The suggestion that our society is now so diverse and color blind that we no longer need to even consider race as a factor in college admissions is absurd. Our society is not color blind, nor is our politics. The most recent example comes out of Texas, of all places.

According to Associated Press reports, Tom Coleman was hired as an undercover police officer to work in Tulia, Texas, by the Swisher County sheriff’s department to work as an undercover police officer. Tulia is a town with a population of about 5000. Just under 250 of the town’s residents are black. Coleman was working as a welder at the time he was hired, but had some previous experience as a police officer.

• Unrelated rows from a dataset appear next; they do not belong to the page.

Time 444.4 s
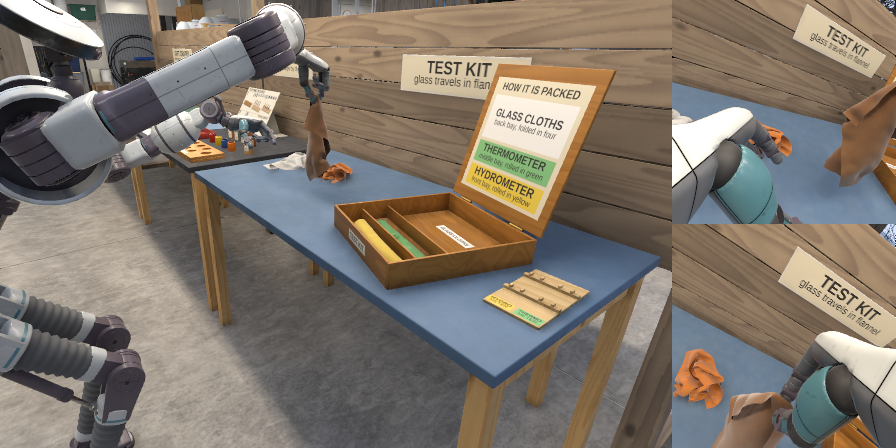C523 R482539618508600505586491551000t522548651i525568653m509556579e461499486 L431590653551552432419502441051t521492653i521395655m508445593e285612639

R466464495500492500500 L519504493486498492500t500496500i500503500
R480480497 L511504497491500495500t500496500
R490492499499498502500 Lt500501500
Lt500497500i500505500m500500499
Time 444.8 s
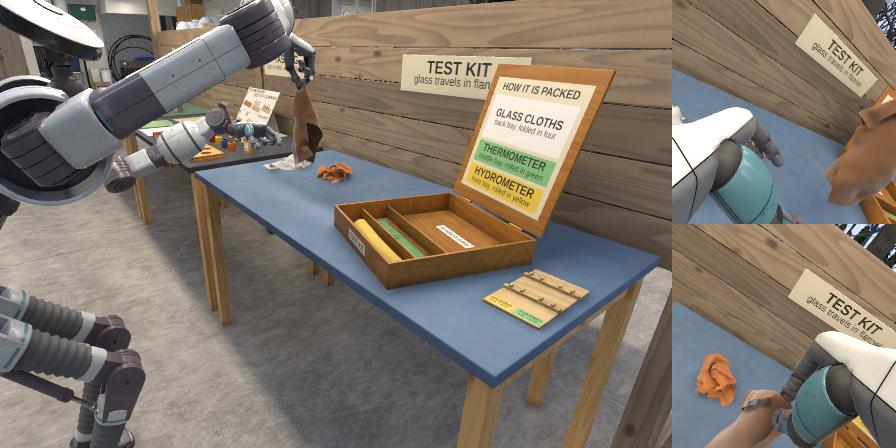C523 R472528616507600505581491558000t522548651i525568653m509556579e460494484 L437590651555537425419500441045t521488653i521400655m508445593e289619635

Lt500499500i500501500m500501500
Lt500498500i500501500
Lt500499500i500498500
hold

Coleman had in fact previously been employed in Cochran County, Texas. Sheriff Ken Burke, Coleman’s employer in Cochran County, wrote a letter to the Texas Commission on Law Enforcement Officer Standards and Education complaining that Coleman had quit his job “in the middle of a shift, without notice, leaving behind debts and a patrol car parked in his driveway.” Apparently Burke also had to garnish Coleman’s pay for back child support and he wrote to the Commission that “Mr. Coleman should not be in law enforcement.” Coleman’s ex-girlfriend filed charges, that she later withdrew, claiming that Coleman had stalked her. She withdrew the charges but said she wanted the complaint on file in the event that he caused trouble later.

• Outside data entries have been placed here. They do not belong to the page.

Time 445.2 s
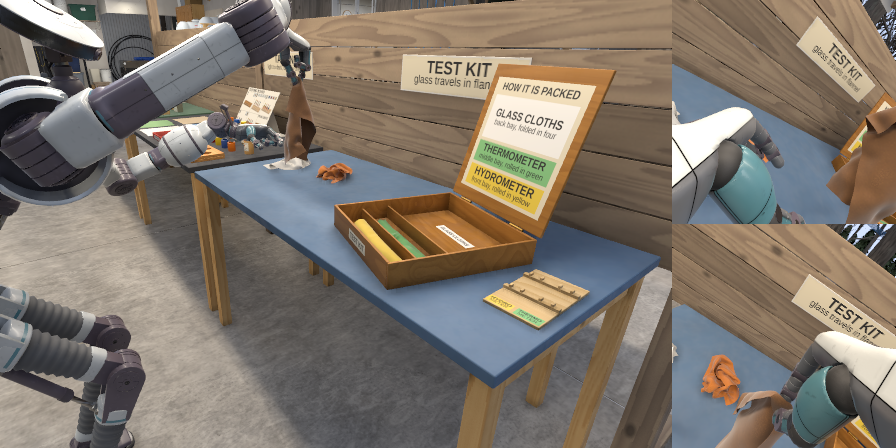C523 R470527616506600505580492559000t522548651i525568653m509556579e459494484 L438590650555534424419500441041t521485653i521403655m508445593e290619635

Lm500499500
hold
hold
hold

With this backdrop, Coleman was hired to investigate drug activity in Tulia. But more than that, he was given a list of county residents, most of them black, that he was to investigate. His investigation resulted in the arrest and conviction of 46 suspects, 39 of whom were black. This drug sweep earned Coleman the Texas Narcotic Control Program’s “Outstanding Lawman of the Year” award for 1999. His investigation used no audio or video surveillance, no corroborative evidence and no drugs were ever found, yet his drug busts resulted in 17 guilty pleas and 11 guilty verdicts, despite the fact that some of the accused had never even met their accuser.

According to an April 2, 2003 AP story, a current investigation into Coleman’s activities by the Justice Department and the Texas attorney general has turned up irregularities in the undercover investigation and a retired state appeals court judge conducting the investigation into Coleman’s activities has recommended that the convictions based on his testimony be overturned. The sheriff who hired Coleman testified at one of the trials that more blacks than whites were arrested because “black people do drugs in the streets and the parks and white people do them in their home.” He also admits that he had a list of blacks that he wanted investigated. This undercover investigation and the resulting convictions ware nothing less than institutional racism. To make matters worse, Coleman, who was hired to do his “investigation” even after a suit was filed against him for theft and abuse of power (the case was dismissed after Coleman paid $6,950 in restitution), is currently working as an undercover cop in another town.

In other news, the Justice Department released a report today containing U.S. prison statitics for the past year. The report reveals that "about 12 percent of all black men in the United States aged 20 to 39 were in prison or jail, by far the highest single group. In contrast, 4 percent of Hispanic males and 1.6 percent of white males in that age group were incarcerated." Add this ugly statistic and the Coleman story to the Trent Lott flap and the power of traditional southern politicians, and it is clear that race is still a big issue in this country. The government’s arguments before the Supreme Court last week were an attempt to gloss over and sterilize the racial inequity that still exists in this country. Even Texas isn’t big enough to hide the truth.